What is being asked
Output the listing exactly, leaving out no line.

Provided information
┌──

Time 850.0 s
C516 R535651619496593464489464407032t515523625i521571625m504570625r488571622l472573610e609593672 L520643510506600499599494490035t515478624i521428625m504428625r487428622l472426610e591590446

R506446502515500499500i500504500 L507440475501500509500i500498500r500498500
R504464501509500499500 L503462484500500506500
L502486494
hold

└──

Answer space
Time 850.0 s
C516 R535651619496593464489464407032t515523625i521571625m504570625r488571622l472573610e609593672 L520643510506600499599494490035t515478624i521428625m504428625r487428622l472426610e591590446

R506446502515500499500i500504500 L507440475501500509500i500498500r500498500
R504464501509500499500 L503462484500500506500
L502486494
hold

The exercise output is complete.